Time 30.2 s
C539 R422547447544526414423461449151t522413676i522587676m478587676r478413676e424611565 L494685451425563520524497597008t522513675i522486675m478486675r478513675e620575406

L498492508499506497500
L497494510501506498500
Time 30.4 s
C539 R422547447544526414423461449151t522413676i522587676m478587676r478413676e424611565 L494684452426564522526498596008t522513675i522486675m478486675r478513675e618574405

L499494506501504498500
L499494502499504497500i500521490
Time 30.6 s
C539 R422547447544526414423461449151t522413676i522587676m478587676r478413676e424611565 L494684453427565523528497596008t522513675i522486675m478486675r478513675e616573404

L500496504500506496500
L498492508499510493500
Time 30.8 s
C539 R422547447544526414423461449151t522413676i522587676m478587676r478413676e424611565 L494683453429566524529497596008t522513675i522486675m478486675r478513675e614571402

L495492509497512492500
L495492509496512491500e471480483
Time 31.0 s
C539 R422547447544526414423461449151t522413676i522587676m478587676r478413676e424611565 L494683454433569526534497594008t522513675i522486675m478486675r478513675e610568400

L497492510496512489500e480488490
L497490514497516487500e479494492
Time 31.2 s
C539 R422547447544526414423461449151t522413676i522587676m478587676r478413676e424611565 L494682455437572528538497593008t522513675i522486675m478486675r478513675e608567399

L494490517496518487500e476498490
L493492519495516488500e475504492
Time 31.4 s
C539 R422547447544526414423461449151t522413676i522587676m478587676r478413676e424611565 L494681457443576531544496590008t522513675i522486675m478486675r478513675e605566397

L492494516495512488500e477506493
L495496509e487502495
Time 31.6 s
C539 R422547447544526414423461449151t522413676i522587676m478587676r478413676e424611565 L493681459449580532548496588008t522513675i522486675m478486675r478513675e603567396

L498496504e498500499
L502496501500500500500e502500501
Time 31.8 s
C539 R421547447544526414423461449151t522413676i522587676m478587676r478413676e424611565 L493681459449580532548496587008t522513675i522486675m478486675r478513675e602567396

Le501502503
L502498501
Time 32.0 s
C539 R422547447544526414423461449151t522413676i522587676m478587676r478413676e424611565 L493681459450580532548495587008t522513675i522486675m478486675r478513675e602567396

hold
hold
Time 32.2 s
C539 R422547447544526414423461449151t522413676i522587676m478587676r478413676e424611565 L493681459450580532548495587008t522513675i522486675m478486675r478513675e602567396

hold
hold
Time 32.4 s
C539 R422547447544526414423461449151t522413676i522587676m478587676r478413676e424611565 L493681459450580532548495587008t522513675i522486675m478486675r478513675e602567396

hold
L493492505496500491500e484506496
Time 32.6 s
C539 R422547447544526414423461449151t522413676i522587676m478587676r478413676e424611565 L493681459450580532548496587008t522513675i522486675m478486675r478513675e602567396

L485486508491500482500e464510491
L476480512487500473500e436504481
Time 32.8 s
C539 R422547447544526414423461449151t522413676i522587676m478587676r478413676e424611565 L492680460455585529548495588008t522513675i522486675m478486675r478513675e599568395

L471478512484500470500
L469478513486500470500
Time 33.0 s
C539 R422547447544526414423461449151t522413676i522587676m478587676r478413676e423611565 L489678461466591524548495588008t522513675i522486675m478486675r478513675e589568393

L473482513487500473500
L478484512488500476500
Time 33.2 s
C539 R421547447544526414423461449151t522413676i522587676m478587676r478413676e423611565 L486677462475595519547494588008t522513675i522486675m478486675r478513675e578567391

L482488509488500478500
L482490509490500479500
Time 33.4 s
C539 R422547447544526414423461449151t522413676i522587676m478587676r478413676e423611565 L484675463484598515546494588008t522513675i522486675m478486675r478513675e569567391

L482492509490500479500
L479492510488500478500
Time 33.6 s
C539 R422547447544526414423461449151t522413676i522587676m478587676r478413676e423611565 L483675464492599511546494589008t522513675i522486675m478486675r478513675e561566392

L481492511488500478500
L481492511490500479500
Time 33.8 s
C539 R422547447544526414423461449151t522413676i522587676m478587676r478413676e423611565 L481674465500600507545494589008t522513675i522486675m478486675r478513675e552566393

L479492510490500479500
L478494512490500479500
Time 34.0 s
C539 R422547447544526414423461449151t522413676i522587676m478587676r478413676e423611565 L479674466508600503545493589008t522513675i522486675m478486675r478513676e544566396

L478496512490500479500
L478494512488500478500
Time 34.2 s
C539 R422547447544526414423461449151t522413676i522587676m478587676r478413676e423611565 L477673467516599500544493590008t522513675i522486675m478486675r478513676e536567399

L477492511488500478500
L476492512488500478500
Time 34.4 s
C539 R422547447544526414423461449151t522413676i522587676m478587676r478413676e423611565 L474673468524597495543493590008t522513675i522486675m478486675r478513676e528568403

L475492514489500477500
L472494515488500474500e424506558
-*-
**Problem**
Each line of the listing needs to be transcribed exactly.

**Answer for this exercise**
Time 30.2 s
C539 R422547447544526414423461449151t522413676i522587676m478587676r478413676e424611565 L494685451425563520524497597008t522513675i522486675m478486675r478513675e620575406

L498492508499506497500
L497494510501506498500
Time 30.4 s
C539 R422547447544526414423461449151t522413676i522587676m478587676r478413676e424611565 L494684452426564522526498596008t522513675i522486675m478486675r478513675e618574405

L499494506501504498500
L499494502499504497500i500521490
Time 30.6 s
C539 R422547447544526414423461449151t522413676i522587676m478587676r478413676e424611565 L494684453427565523528497596008t522513675i522486675m478486675r478513675e616573404

L500496504500506496500
L498492508499510493500
Time 30.8 s
C539 R422547447544526414423461449151t522413676i522587676m478587676r478413676e424611565 L494683453429566524529497596008t522513675i522486675m478486675r478513675e614571402

L495492509497512492500
L495492509496512491500e471480483
Time 31.0 s
C539 R422547447544526414423461449151t522413676i522587676m478587676r478413676e424611565 L494683454433569526534497594008t522513675i522486675m478486675r478513675e610568400

L497492510496512489500e480488490
L497490514497516487500e479494492
Time 31.2 s
C539 R422547447544526414423461449151t522413676i522587676m478587676r478413676e424611565 L494682455437572528538497593008t522513675i522486675m478486675r478513675e608567399

L494490517496518487500e476498490
L493492519495516488500e475504492
Time 31.4 s
C539 R422547447544526414423461449151t522413676i522587676m478587676r478413676e424611565 L494681457443576531544496590008t522513675i522486675m478486675r478513675e605566397

L492494516495512488500e477506493
L495496509e487502495
Time 31.6 s
C539 R422547447544526414423461449151t522413676i522587676m478587676r478413676e424611565 L493681459449580532548496588008t522513675i522486675m478486675r478513675e603567396

L498496504e498500499
L502496501500500500500e502500501
Time 31.8 s
C539 R421547447544526414423461449151t522413676i522587676m478587676r478413676e424611565 L493681459449580532548496587008t522513675i522486675m478486675r478513675e602567396

Le501502503
L502498501
Time 32.0 s
C539 R422547447544526414423461449151t522413676i522587676m478587676r478413676e424611565 L493681459450580532548495587008t522513675i522486675m478486675r478513675e602567396

hold
hold
Time 32.2 s
C539 R422547447544526414423461449151t522413676i522587676m478587676r478413676e424611565 L493681459450580532548495587008t522513675i522486675m478486675r478513675e602567396

hold
hold
Time 32.4 s
C539 R422547447544526414423461449151t522413676i522587676m478587676r478413676e424611565 L493681459450580532548495587008t522513675i522486675m478486675r478513675e602567396

hold
L493492505496500491500e484506496
Time 32.6 s
C539 R422547447544526414423461449151t522413676i522587676m478587676r478413676e424611565 L493681459450580532548496587008t522513675i522486675m478486675r478513675e602567396

L485486508491500482500e464510491
L476480512487500473500e436504481
Time 32.8 s
C539 R422547447544526414423461449151t522413676i522587676m478587676r478413676e424611565 L492680460455585529548495588008t522513675i522486675m478486675r478513675e599568395

L471478512484500470500
L469478513486500470500
Time 33.0 s
C539 R422547447544526414423461449151t522413676i522587676m478587676r478413676e423611565 L489678461466591524548495588008t522513675i522486675m478486675r478513675e589568393

L473482513487500473500
L478484512488500476500
Time 33.2 s
C539 R421547447544526414423461449151t522413676i522587676m478587676r478413676e423611565 L486677462475595519547494588008t522513675i522486675m478486675r478513675e578567391

L482488509488500478500
L482490509490500479500
Time 33.4 s
C539 R422547447544526414423461449151t522413676i522587676m478587676r478413676e423611565 L484675463484598515546494588008t522513675i522486675m478486675r478513675e569567391

L482492509490500479500
L479492510488500478500
Time 33.6 s
C539 R422547447544526414423461449151t522413676i522587676m478587676r478413676e423611565 L483675464492599511546494589008t522513675i522486675m478486675r478513675e561566392

L481492511488500478500
L481492511490500479500
Time 33.8 s
C539 R422547447544526414423461449151t522413676i522587676m478587676r478413676e423611565 L481674465500600507545494589008t522513675i522486675m478486675r478513675e552566393

L479492510490500479500
L478494512490500479500
Time 34.0 s
C539 R422547447544526414423461449151t522413676i522587676m478587676r478413676e423611565 L479674466508600503545493589008t522513675i522486675m478486675r478513676e544566396

L478496512490500479500
L478494512488500478500
Time 34.2 s
C539 R422547447544526414423461449151t522413676i522587676m478587676r478413676e423611565 L477673467516599500544493590008t522513675i522486675m478486675r478513676e536567399

L477492511488500478500
L476492512488500478500
Time 34.4 s
C539 R422547447544526414423461449151t522413676i522587676m478587676r478413676e423611565 L474673468524597495543493590008t522513675i522486675m478486675r478513676e528568403

L475492514489500477500
L472494515488500474500e424506558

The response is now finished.